Even so, as a couple of us replied, he needs is a pair of parentheses, since NOT has higher precedence than IN in RPG. That assumes he is truly checking strings, as you pointed out. and NOT requires a logical value.


Cheers
Vern


On Thu, 17 Aug, 2023 at 2:21 PM, Carel via MIDRANGE-L <midrange-l@xxxxxxxxxxxxxxxxxx> wrote:


To: midrange-l@xxxxxxxxxxxxxxxxxx
Cc: coteijgeler@xxxxxxxxx
Late in te discussion.

If those column details have been retrieved with an SQL DESCRIBE
operation, then the data_type has a numeric value, not a character
value, IIRC.
You have to convert those values for data_type to character descriptions.

You have to check the SQL Reference in one of the appendices to see what
data type gets which numeric SQL value.
Beware: there are 2 values for each data type, based on null values
capable fields.

Kind regards,
Carel Teijgeler.

Op 17-8-2023 om 05:04 schreef Jack Callahan:
Have an data structure FV to hold column details for a given table loaded
using SQL FETCH including a column data_type defined as a varchar(8).
RowsFetched contains the number of columns defined.

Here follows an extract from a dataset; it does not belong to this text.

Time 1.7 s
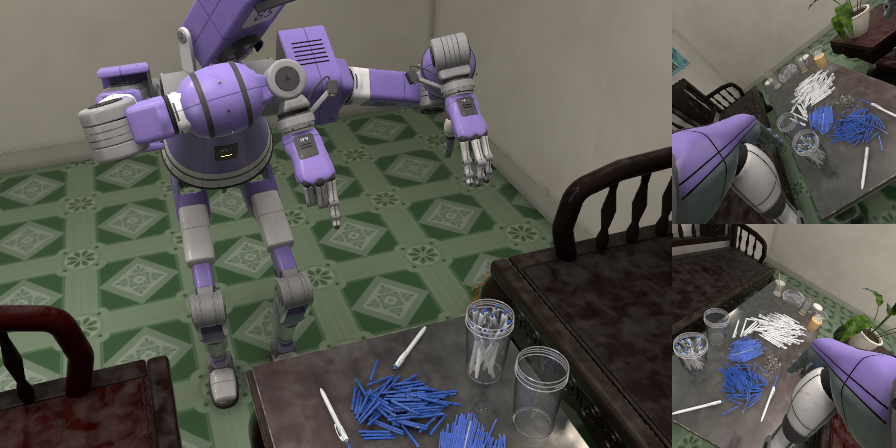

I would like to verify
that all the data_types defined agree to a list of values ('NUMERIC' or
'CHAR'). Tried a code snippet looks something like this:

isValid = '1';
FOR i=1 TO RowsFetched;
IF NOT FV(i).data_type IN %list('NUMERIC' :'CHAR');
isValid = '0';
ENDIF;
ENDFOR;

Compile fails with RNF7421, to wit:

"Operands are not compatible with the type of operator.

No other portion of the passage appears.